[HN Gopher] Detecting a PS2 Emulator: When 1*X does not equal X
       ___________________________________________________________________
        
       Detecting a PS2 Emulator: When 1*X does not equal X
        
       Author : fobes
       Score  : 153 points
       Date   : 2024-06-08 16:05 UTC (6 hours ago)
        
 (HTM) web link (fobes.dev)
 (TXT) w3m dump (fobes.dev)
        
       | TillE wrote:
       | Interesting example of the kind of thing it's probably not worth
       | caring about in software emulation. Emulating the bug would be
       | considerably slower.
       | 
       | Some day replicating the PS2 on an FPGA will be feasible, and
       | then figuring out how this worked will be a fun project for
       | someone.
        
         | saagarjha wrote:
         | Depends on whether the bug breaks games or not.
        
         | jonhohle wrote:
         | FPGA implementations are often implemented based on code or
         | documentation from software emulation projects. An FPGA version
         | of a PS2 has no guarantee of not implementing the same or
         | similar bug.
        
           | crote wrote:
           | The point here is that it is actually _viable_ to reimplement
           | such bugs without incurring significant performance
           | penalties.
           | 
           | A software emulator has to be able to execute a single PS2
           | instruction in the same amount of wall time as it'd take on
           | the original hardware.

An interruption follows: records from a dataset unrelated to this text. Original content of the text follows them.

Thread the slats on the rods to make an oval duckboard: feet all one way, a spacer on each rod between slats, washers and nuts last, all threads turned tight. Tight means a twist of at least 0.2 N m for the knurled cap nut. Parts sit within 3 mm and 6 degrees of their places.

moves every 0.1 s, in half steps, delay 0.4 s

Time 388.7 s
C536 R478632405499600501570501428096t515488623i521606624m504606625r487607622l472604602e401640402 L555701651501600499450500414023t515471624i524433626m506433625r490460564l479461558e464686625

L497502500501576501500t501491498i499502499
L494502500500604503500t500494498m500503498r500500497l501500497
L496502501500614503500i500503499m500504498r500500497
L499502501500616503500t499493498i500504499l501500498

With a regular multiplication that's
           | fairly easy: x86 also has multiplication, so you can do a 1:1
           | translation and be fairly certain it's within your time
           | budget. With a _bugged_ multiplication you need to do a
           | regular x86 multiplication, and wrap that in a few dozen
           | other instructions to add the buggy behaviour to it. There 's
           | a pretty decent chance it's simply too expensive!
           | 
           | When you're writing an FPGA emulator you are able to recreate
           | the buggy multiplication directly in hardware. There's no
           | additional wrapping needed, so (beyond figuring out intended
           | behaviour) it's not any more costly than emulating a non-
           | buggy multiplication. It's far easier to do a cycle-accurate
           | emulation because you have direct control over the
           | transistors!
        
             | gamepsys wrote:
             | > There's a pretty decent chance it's simply too expensive!
             | 
             | I doubt the 24 year old, 300Mhz RISC, 32MB Ram, PS2
             | instruction set is too expensive to do a cycle perfect
             | replication.
        
               | trealira wrote:
               | Higan is a cycle-perfect SNES emulator, and it's very
               | single-core CPU-intensive. This is what the FAQ [0] says:
               | 
               |  _Full-speed emulation for the Super Famicom base unit
               | requires an Intel Core 2 Duo (or AMD equivalent), full-
               | speed for games with the SuperFX chip requires an Intel
               | Ivy Bridge (or equivalent), full-speed for the wireframe
               | animations in Mega Man X2 requires an even faster
               | computer. Low-power CPUs like ARM chips, or Intel Atom
               | and Celeron CPUS generally aren't fast enough to emulate
               | the Super Famicom with higan, although other emulated
               | consoles may work._
               | 
               | Work can't be split across cores (according to the FAQ)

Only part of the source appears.